To gain some (very rough) intuition for the Laplacian, I think it's helpful to think of the Laplacian on $\mathbb{R}$, which is just the second derivative $\frac{d^2}{dx^2}$. (This answer may be more elementary than the OP was looking for, but I wish I had kept some of these things in mind when I first learned about the Laplacian.)
Just as Anthony's answer discusses, the second derivative at $p \in \mathbb{R}$ measures how much $f(p)$ deviates from average values of $f$ on either side of it. If the second derivative is positive, then $f(p)$ is smaller than the average of $f(p + h)$ and $f(p - h)$ for small $h$. (As I would tell my calculus students, the trapezoid rule for Riemann sums is an overestimate when the second derivative is positive.)
Generally, a function is harmonic if and only if it satisfies the mean value property. In $\mathbb{R}$, harmonic functions are simply linear polynomials, which of course are precisely the functions that satisfy the mean value property.
The maximum principle states roughly that if $\Delta u \geq 0$, then local maxima of $u$ do not occur. This is a generalization of the familiar "second derivative test" from calculus, which says that if the second derivative of $u$ is positive, then local maxima of $u$ do not occur (the graph of $u$ is concave up).
Finally, let me go up one dimension and mention some of my intuition for harmonic functions $u(x,y)$ of two variables, in which case $\Delta u = \frac{\partial^2 u}{\partial x^2} + \frac{\partial^2 u}{\partial y^2}$. If $u$ is harmonic, then $\frac{\partial^2 u}{\partial x^2} = - \frac{\partial^2 u}{\partial y^2}$. This says that the graph of $u$ must always look like a saddle: if, say, the graph is concave up in the $x$-direction ($\frac{\partial^2 u}{\partial x^2} > 0$), then it must be concave down in the $y$-direction ($\frac{\partial^2 u}{\partial y^2} < 0$). When I picture a saddle-shaped graph in my head, I think I can also see why the maximum principle has to hold for harmonic functions, since a saddle has no local extrema.
I think the most important property of the Laplace operator $\Delta$ is that it is invariant under rotations. In fact, if a differential operator on Euclidean space is rotation and translation invariant, then it must be a polynomial in $\Delta$. That is why it is of such prominence in physical problems.
Some good books on the subject:
Rosenberg's The Laplacian on a Riemannian Manifold.

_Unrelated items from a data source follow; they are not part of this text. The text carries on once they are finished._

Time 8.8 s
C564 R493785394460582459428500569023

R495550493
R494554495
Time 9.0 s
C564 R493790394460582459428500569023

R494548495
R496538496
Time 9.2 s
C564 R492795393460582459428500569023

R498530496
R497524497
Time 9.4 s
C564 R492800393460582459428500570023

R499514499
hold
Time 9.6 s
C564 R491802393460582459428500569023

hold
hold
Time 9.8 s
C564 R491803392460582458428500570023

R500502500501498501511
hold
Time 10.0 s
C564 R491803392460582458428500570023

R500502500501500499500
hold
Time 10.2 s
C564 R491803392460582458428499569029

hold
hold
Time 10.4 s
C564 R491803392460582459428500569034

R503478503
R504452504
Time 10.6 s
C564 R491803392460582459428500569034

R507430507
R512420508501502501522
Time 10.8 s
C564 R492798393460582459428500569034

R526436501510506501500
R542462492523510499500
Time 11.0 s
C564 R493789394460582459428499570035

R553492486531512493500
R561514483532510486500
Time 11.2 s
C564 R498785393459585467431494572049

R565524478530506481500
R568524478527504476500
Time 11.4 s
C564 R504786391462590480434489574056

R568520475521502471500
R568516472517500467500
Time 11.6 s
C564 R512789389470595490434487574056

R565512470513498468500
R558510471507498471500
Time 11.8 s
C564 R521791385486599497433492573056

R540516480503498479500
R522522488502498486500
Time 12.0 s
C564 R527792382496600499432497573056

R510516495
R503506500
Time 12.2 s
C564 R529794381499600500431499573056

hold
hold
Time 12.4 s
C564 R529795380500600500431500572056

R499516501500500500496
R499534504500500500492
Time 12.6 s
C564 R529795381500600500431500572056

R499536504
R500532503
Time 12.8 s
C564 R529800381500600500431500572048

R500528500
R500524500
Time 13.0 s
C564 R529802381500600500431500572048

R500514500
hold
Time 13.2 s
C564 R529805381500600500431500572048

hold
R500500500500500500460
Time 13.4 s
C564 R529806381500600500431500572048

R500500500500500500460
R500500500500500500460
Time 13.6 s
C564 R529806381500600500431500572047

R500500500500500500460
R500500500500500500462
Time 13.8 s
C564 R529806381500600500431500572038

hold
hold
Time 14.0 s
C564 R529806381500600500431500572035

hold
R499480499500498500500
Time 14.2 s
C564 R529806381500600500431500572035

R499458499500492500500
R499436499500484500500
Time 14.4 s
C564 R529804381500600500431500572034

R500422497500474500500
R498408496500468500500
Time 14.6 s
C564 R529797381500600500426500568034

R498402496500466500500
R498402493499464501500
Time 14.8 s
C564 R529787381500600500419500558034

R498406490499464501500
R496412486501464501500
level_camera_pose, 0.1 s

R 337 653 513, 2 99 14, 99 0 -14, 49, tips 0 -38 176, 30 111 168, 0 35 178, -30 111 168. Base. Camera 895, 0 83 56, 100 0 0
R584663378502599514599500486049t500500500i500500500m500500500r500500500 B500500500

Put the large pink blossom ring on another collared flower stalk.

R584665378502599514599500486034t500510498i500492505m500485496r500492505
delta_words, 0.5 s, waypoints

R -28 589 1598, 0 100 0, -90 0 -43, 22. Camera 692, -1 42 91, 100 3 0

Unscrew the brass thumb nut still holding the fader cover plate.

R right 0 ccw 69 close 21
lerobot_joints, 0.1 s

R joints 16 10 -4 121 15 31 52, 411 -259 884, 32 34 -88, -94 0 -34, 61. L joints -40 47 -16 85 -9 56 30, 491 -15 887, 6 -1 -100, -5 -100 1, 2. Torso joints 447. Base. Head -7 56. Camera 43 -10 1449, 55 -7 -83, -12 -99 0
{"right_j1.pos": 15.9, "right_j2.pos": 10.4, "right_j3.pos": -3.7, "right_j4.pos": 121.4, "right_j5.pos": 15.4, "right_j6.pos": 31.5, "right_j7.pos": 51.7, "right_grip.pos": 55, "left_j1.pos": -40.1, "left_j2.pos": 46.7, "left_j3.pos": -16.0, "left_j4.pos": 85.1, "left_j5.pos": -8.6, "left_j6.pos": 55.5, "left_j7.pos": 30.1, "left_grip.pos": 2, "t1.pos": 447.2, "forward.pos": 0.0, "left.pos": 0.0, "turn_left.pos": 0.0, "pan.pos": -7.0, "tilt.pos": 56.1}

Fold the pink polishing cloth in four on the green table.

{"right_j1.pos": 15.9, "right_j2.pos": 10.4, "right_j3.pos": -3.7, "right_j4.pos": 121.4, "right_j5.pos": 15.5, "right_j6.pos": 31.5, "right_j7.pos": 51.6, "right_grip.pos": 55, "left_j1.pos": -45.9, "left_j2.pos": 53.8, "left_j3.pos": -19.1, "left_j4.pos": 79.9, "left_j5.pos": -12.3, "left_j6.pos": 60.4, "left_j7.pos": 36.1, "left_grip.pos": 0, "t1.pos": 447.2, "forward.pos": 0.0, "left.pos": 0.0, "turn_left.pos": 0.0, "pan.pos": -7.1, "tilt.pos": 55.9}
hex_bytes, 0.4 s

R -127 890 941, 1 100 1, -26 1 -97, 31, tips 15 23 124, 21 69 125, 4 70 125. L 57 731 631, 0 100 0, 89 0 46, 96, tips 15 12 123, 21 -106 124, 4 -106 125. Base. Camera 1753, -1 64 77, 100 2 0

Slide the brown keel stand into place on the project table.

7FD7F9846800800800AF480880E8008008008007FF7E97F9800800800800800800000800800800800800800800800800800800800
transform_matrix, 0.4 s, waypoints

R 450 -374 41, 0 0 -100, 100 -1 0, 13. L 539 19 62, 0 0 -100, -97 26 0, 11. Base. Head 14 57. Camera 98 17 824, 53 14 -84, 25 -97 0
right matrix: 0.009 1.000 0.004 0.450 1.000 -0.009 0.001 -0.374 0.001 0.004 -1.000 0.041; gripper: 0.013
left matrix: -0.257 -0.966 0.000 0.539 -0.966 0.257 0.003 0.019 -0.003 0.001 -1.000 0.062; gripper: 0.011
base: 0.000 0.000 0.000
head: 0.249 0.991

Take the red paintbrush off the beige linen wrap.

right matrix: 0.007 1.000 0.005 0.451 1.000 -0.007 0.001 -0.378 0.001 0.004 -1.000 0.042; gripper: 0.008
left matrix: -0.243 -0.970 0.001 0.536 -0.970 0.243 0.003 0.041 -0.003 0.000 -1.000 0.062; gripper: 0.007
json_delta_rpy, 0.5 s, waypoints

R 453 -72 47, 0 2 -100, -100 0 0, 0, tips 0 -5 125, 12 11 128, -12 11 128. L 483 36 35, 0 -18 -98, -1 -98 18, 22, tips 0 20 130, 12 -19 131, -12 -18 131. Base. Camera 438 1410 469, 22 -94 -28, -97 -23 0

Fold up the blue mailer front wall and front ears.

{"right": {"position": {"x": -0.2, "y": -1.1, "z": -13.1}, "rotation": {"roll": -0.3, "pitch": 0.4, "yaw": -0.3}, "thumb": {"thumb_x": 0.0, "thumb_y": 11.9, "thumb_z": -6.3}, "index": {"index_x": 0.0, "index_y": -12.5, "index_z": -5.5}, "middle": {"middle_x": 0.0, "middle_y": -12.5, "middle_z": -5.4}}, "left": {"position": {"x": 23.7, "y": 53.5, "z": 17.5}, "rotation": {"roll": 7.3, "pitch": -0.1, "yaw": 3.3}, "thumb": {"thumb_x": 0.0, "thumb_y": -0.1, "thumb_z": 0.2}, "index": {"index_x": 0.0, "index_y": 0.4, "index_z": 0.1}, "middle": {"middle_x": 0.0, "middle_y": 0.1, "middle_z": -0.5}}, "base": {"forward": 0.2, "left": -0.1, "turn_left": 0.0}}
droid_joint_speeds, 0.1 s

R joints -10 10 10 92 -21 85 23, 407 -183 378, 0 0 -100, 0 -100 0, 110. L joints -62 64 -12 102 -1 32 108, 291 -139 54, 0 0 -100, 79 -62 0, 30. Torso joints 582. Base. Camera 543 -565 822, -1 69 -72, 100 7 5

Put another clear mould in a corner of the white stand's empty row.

Gurarie's Symmetries and Laplacians.
Another view along the lines of the answers above:
Suppose you have some region in the plane $\Omega$, and you are given the value of some scalar function $f$ along the boundary $\partial \Omega$. You now want to fill in $f$ on the interior of $\Omega$ "as smoothly as possible." (A common physical interpretation is that $f$ is the heat of the region: you are fixing the temperature of the boundary of $\Omega$ and want to know what the temperature on the interior will be at steady state.)
What does "as smooth as possible" mean? Well, one measure of the smoothness of $f$ is to look at its gradient $\nabla f$ and measure $$E(f) = \int_{\Omega} \|\nabla f\|^2\,dA.$$ Notice that this integral, called the Dirichlet energy of $f$, achieves its lowest possible value of $0$ when $f$ is constant. The less smooth (to first order) that $f$ is, the higher the Dirichlet energy will be. Making $f$ as smooth as possible means finding the $f$ that satisfies the boundary conditions and minimizes $E$.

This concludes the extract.